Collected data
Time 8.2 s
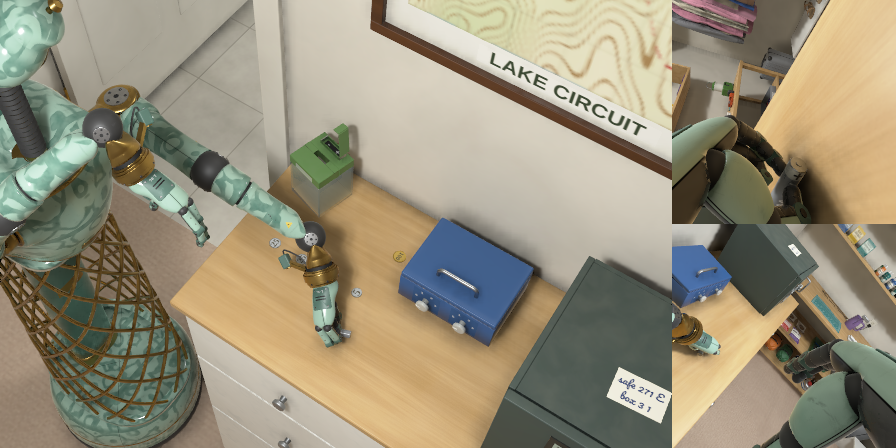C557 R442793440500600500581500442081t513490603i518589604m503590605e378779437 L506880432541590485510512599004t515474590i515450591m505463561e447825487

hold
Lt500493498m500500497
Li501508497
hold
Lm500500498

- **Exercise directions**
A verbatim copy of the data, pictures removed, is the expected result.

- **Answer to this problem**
Time 8.2 s
C557 R442793440500600500581500442081t513490603i518589604m503590605e378779437 L506880432541590485510512599004t515474590i515450591m505463561e447825487

hold
Lt500493498m500500497
Li501508497
hold
Lm500500498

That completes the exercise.